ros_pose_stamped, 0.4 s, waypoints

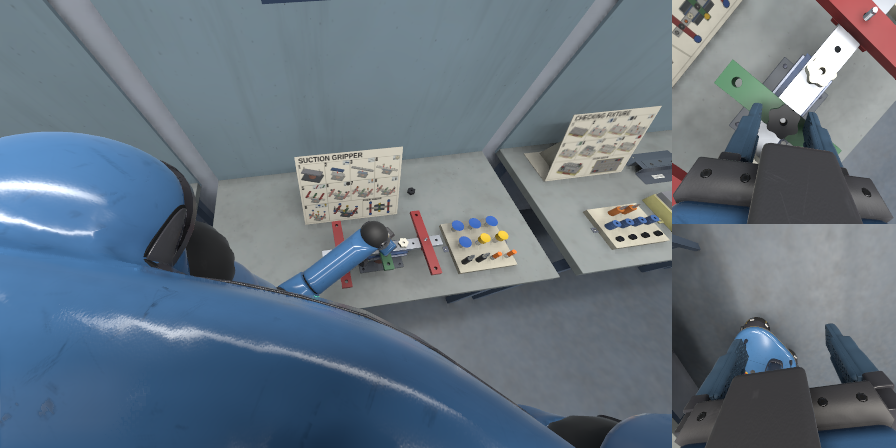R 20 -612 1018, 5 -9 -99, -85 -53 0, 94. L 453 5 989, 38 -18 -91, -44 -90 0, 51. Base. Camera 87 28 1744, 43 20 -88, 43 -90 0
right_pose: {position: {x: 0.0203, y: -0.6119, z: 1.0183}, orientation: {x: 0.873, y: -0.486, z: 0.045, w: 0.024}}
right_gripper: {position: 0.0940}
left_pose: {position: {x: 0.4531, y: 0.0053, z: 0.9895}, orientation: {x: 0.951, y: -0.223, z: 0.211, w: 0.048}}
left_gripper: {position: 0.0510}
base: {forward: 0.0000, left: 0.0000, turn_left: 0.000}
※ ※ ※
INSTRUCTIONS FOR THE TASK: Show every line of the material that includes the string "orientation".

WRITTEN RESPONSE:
right_pose: {position: {x: 0.0203, y: -0.6119, z: 1.0183}, orientation: {x: 0.873, y: -0.486, z: 0.045, w: 0.024}}
left_pose: {position: {x: 0.4531, y: 0.0053, z: 0.9895}, orientation: {x: 0.951, y: -0.223, z: 0.211, w: 0.048}}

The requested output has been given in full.